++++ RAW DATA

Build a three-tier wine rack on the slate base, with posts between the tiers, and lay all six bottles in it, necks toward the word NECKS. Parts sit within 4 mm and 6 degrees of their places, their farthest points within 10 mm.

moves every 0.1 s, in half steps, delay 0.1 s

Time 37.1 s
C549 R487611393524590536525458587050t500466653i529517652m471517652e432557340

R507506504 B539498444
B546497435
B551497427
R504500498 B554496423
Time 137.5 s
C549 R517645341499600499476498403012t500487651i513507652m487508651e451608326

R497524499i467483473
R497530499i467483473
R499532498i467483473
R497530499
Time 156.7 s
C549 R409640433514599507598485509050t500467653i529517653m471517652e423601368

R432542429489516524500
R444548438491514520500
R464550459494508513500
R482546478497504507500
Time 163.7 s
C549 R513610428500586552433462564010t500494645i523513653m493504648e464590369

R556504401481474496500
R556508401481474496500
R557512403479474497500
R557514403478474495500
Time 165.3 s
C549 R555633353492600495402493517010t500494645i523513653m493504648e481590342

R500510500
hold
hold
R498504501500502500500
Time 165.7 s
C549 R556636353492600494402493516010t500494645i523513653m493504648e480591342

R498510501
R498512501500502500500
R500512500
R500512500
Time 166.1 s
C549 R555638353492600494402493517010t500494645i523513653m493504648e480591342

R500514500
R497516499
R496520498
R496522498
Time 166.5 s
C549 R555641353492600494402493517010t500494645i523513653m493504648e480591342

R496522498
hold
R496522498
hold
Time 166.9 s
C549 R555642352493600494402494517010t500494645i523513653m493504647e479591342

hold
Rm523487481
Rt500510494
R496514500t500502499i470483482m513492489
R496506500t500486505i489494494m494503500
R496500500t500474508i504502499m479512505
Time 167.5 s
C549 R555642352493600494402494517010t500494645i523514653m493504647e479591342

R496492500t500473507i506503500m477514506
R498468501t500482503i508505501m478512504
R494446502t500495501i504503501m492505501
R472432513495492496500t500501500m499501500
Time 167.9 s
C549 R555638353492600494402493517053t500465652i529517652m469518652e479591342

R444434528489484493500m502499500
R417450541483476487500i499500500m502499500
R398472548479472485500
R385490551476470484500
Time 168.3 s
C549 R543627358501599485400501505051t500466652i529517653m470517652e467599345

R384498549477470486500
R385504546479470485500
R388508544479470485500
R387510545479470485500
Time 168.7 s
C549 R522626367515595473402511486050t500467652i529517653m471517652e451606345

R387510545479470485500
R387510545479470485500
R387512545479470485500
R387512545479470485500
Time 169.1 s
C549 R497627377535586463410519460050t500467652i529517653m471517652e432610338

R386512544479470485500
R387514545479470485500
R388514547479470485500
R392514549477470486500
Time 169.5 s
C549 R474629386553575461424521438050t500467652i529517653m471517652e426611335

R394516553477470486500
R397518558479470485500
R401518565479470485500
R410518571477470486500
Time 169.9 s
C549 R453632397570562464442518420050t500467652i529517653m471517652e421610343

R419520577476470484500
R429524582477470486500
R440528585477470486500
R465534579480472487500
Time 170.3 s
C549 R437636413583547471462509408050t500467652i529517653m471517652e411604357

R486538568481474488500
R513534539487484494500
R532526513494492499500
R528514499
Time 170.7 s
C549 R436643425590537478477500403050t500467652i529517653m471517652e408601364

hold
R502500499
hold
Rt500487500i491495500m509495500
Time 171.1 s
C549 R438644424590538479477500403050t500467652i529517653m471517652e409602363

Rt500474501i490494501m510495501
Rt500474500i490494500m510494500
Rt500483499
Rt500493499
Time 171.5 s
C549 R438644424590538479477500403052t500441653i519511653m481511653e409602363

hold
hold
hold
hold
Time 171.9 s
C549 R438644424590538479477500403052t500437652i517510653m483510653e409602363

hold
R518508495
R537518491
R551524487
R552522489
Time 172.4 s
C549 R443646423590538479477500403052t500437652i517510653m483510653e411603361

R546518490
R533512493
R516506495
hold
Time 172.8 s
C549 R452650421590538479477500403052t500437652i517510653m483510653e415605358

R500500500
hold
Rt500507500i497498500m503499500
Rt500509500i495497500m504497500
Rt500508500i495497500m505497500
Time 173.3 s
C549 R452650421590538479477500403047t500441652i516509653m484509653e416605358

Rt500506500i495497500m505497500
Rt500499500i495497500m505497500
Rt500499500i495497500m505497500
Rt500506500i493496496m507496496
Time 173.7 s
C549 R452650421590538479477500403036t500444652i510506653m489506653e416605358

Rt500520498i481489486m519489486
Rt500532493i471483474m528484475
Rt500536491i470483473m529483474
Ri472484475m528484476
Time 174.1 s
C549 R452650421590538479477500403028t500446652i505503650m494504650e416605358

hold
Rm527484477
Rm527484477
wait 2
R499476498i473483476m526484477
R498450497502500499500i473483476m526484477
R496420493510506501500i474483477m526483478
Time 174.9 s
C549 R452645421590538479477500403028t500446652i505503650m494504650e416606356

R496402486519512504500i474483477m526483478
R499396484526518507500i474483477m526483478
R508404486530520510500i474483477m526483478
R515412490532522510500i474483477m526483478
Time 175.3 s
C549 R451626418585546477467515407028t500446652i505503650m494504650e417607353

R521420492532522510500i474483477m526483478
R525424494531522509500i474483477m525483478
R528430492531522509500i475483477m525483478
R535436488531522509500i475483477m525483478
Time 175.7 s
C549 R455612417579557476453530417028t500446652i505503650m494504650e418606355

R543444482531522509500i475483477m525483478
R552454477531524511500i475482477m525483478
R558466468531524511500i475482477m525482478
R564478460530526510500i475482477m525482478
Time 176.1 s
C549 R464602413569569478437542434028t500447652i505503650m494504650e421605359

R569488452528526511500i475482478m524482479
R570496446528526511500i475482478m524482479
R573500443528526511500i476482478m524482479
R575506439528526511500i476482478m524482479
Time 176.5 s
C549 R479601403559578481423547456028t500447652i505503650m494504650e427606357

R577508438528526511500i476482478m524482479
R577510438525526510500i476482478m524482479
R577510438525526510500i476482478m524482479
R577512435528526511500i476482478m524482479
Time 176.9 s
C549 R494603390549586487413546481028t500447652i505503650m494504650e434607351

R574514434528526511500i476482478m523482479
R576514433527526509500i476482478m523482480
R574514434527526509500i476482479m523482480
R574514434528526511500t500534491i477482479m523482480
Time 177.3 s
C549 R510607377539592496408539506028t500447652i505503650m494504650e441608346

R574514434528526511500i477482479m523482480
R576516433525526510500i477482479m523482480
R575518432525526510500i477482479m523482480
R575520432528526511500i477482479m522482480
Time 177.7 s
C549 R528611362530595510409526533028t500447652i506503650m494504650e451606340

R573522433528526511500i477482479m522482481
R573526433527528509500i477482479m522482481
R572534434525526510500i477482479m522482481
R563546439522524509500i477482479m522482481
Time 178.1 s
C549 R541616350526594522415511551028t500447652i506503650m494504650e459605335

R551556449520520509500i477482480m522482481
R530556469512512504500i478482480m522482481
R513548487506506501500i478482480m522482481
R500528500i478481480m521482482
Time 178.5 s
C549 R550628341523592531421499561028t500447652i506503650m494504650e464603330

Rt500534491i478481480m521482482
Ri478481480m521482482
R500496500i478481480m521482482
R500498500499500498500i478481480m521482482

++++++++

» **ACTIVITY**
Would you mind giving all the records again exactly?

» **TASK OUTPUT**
Build a three-tier wine rack on the slate base, with posts between the tiers, and lay all six bottles in it, necks toward the word NECKS. Parts sit within 4 mm and 6 degrees of their places, their farthest points within 10 mm.

moves every 0.1 s, in half steps, delay 0.1 s

Time 37.1 s
C549 R487611393524590536525458587050t500466653i529517652m471517652e432557340

R507506504 B539498444
B546497435
B551497427
R504500498 B554496423
Time 137.5 s
C549 R517645341499600499476498403012t500487651i513507652m487508651e451608326

R497524499i467483473
R497530499i467483473
R499532498i467483473
R497530499
Time 156.7 s
C549 R409640433514599507598485509050t500467653i529517653m471517652e423601368

R432542429489516524500
R444548438491514520500
R464550459494508513500
R482546478497504507500
Time 163.7 s
C549 R513610428500586552433462564010t500494645i523513653m493504648e464590369

R556504401481474496500
R556508401481474496500
R557512403479474497500
R557514403478474495500
Time 165.3 s
C549 R555633353492600495402493517010t500494645i523513653m493504648e481590342

R500510500
hold
hold
R498504501500502500500
Time 165.7 s
C549 R556636353492600494402493516010t500494645i523513653m493504648e480591342

R498510501
R498512501500502500500
R500512500
R500512500
Time 166.1 s
C549 R555638353492600494402493517010t500494645i523513653m493504648e480591342

R500514500
R497516499
R496520498
R496522498
Time 166.5 s
C549 R555641353492600494402493517010t500494645i523513653m493504648e480591342

R496522498
hold
R496522498
hold
Time 166.9 s
C549 R555642352493600494402494517010t500494645i523513653m493504647e479591342

hold
Rm523487481
Rt500510494
R496514500t500502499i470483482m513492489
R496506500t500486505i489494494m494503500
R496500500t500474508i504502499m479512505
Time 167.5 s
C549 R555642352493600494402494517010t500494645i523514653m493504647e479591342

R496492500t500473507i506503500m477514506
R498468501t500482503i508505501m478512504
R494446502t500495501i504503501m492505501
R472432513495492496500t500501500m499501500
Time 167.9 s
C549 R555638353492600494402493517053t500465652i529517652m469518652e479591342

R444434528489484493500m502499500
R417450541483476487500i499500500m502499500
R398472548479472485500
R385490551476470484500
Time 168.3 s
C549 R543627358501599485400501505051t500466652i529517653m470517652e467599345

R384498549477470486500
R385504546479470485500
R388508544479470485500
R387510545479470485500
Time 168.7 s
C549 R522626367515595473402511486050t500467652i529517653m471517652e451606345

R387510545479470485500
R387510545479470485500
R387512545479470485500
R387512545479470485500
Time 169.1 s
C549 R497627377535586463410519460050t500467652i529517653m471517652e432610338

R386512544479470485500
R387514545479470485500
R388514547479470485500
R392514549477470486500
Time 169.5 s
C549 R474629386553575461424521438050t500467652i529517653m471517652e426611335

R394516553477470486500
R397518558479470485500
R401518565479470485500
R410518571477470486500
Time 169.9 s
C549 R453632397570562464442518420050t500467652i529517653m471517652e421610343

R419520577476470484500
R429524582477470486500
R440528585477470486500
R465534579480472487500
Time 170.3 s
C549 R437636413583547471462509408050t500467652i529517653m471517652e411604357

R486538568481474488500
R513534539487484494500
R532526513494492499500
R528514499
Time 170.7 s
C549 R436643425590537478477500403050t500467652i529517653m471517652e408601364

hold
R502500499
hold
Rt500487500i491495500m509495500
Time 171.1 s
C549 R438644424590538479477500403050t500467652i529517653m471517652e409602363

Rt500474501i490494501m510495501
Rt500474500i490494500m510494500
Rt500483499
Rt500493499
Time 171.5 s
C549 R438644424590538479477500403052t500441653i519511653m481511653e409602363

hold
hold
hold
hold
Time 171.9 s
C549 R438644424590538479477500403052t500437652i517510653m483510653e409602363

hold
R518508495
R537518491
R551524487
R552522489
Time 172.4 s
C549 R443646423590538479477500403052t500437652i517510653m483510653e411603361

R546518490
R533512493
R516506495
hold
Time 172.8 s
C549 R452650421590538479477500403052t500437652i517510653m483510653e415605358

R500500500
hold
Rt500507500i497498500m503499500
Rt500509500i495497500m504497500
Rt500508500i495497500m505497500
Time 173.3 s
C549 R452650421590538479477500403047t500441652i516509653m484509653e416605358

Rt500506500i495497500m505497500
Rt500499500i495497500m505497500
Rt500499500i495497500m505497500
Rt500506500i493496496m507496496
Time 173.7 s
C549 R452650421590538479477500403036t500444652i510506653m489506653e416605358

Rt500520498i481489486m519489486
Rt500532493i471483474m528484475
Rt500536491i470483473m529483474
Ri472484475m528484476
Time 174.1 s
C549 R452650421590538479477500403028t500446652i505503650m494504650e416605358

hold
Rm527484477
Rm527484477
wait 2
R499476498i473483476m526484477
R498450497502500499500i473483476m526484477
R496420493510506501500i474483477m526483478
Time 174.9 s
C549 R452645421590538479477500403028t500446652i505503650m494504650e416606356

R496402486519512504500i474483477m526483478
R499396484526518507500i474483477m526483478
R508404486530520510500i474483477m526483478
R515412490532522510500i474483477m526483478
Time 175.3 s
C549 R451626418585546477467515407028t500446652i505503650m494504650e417607353

R521420492532522510500i474483477m526483478
R525424494531522509500i474483477m525483478
R528430492531522509500i475483477m525483478
R535436488531522509500i475483477m525483478
Time 175.7 s
C549 R455612417579557476453530417028t500446652i505503650m494504650e418606355

R543444482531522509500i475483477m525483478
R552454477531524511500i475482477m525483478
R558466468531524511500i475482477m525482478
R564478460530526510500i475482477m525482478
Time 176.1 s
C549 R464602413569569478437542434028t500447652i505503650m494504650e421605359

R569488452528526511500i475482478m524482479
R570496446528526511500i475482478m524482479
R573500443528526511500i476482478m524482479
R575506439528526511500i476482478m524482479
Time 176.5 s
C549 R479601403559578481423547456028t500447652i505503650m494504650e427606357

R577508438528526511500i476482478m524482479
R577510438525526510500i476482478m524482479
R577510438525526510500i476482478m524482479
R577512435528526511500i476482478m524482479
Time 176.9 s
C549 R494603390549586487413546481028t500447652i505503650m494504650e434607351

R574514434528526511500i476482478m523482479
R576514433527526509500i476482478m523482480
R574514434527526509500i476482479m523482480
R574514434528526511500t500534491i477482479m523482480
Time 177.3 s
C549 R510607377539592496408539506028t500447652i505503650m494504650e441608346

R574514434528526511500i477482479m523482480
R576516433525526510500i477482479m523482480
R575518432525526510500i477482479m523482480
R575520432528526511500i477482479m522482480
Time 177.7 s
C549 R528611362530595510409526533028t500447652i506503650m494504650e451606340

R573522433528526511500i477482479m522482481
R573526433527528509500i477482479m522482481
R572534434525526510500i477482479m522482481
R563546439522524509500i477482479m522482481
Time 178.1 s
C549 R541616350526594522415511551028t500447652i506503650m494504650e459605335

R551556449520520509500i477482480m522482481
R530556469512512504500i478482480m522482481
R513548487506506501500i478482480m522482481
R500528500i478481480m521482482
Time 178.5 s
C549 R550628341523592531421499561028t500447652i506503650m494504650e464603330

Rt500534491i478481480m521482482
Ri478481480m521482482
R500496500i478481480m521482482
R500498500499500498500i478481480m521482482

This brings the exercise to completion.